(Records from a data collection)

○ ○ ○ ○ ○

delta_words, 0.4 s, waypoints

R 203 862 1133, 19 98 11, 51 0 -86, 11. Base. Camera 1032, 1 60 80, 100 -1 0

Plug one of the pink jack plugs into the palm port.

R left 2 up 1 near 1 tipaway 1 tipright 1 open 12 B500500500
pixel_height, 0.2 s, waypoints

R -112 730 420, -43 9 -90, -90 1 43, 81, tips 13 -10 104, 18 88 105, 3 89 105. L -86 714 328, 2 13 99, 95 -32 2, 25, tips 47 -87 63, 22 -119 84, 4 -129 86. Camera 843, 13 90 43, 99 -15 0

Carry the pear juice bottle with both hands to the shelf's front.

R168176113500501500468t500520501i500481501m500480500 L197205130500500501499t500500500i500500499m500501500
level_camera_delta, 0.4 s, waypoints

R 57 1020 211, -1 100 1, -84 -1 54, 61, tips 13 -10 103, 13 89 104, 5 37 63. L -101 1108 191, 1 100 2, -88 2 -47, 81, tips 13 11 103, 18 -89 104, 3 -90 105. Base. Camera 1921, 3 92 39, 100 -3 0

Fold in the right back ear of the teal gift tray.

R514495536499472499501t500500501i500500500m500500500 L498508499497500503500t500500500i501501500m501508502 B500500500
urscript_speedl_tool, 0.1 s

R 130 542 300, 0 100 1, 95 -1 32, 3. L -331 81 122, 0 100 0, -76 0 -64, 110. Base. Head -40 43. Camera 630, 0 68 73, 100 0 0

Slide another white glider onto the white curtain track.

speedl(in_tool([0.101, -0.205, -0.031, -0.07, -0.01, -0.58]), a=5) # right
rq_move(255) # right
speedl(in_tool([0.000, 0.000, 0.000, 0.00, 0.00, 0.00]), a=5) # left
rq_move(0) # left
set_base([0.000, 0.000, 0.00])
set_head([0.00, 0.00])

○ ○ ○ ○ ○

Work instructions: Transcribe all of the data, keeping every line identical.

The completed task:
delta_words, 0.4 s, waypoints

R 203 862 1133, 19 98 11, 51 0 -86, 11. Base. Camera 1032, 1 60 80, 100 -1 0

Plug one of the pink jack plugs into the palm port.

R left 2 up 1 near 1 tipaway 1 tipright 1 open 12 B500500500
pixel_height, 0.2 s, waypoints

R -112 730 420, -43 9 -90, -90 1 43, 81, tips 13 -10 104, 18 88 105, 3 89 105. L -86 714 328, 2 13 99, 95 -32 2, 25, tips 47 -87 63, 22 -119 84, 4 -129 86. Camera 843, 13 90 43, 99 -15 0

Carry the pear juice bottle with both hands to the shelf's front.

R168176113500501500468t500520501i500481501m500480500 L197205130500500501499t500500500i500500499m500501500
level_camera_delta, 0.4 s, waypoints

R 57 1020 211, -1 100 1, -84 -1 54, 61, tips 13 -10 103, 13 89 104, 5 37 63. L -101 1108 191, 1 100 2, -88 2 -47, 81, tips 13 11 103, 18 -89 104, 3 -90 105. Base. Camera 1921, 3 92 39, 100 -3 0

Fold in the right back ear of the teal gift tray.

R514495536499472499501t500500501i500500500m500500500 L498508499497500503500t500500500i501501500m501508502 B500500500
urscript_speedl_tool, 0.1 s

R 130 542 300, 0 100 1, 95 -1 32, 3. L -331 81 122, 0 100 0, -76 0 -64, 110. Base. Head -40 43. Camera 630, 0 68 73, 100 0 0

Slide another white glider onto the white curtain track.

speedl(in_tool([0.101, -0.205, -0.031, -0.07, -0.01, -0.58]), a=5) # right
rq_move(255) # right
speedl(in_tool([0.000, 0.000, 0.000, 0.00, 0.00, 0.00]), a=5) # left
rq_move(0) # left
set_base([0.000, 0.000, 0.00])
set_head([0.00, 0.00])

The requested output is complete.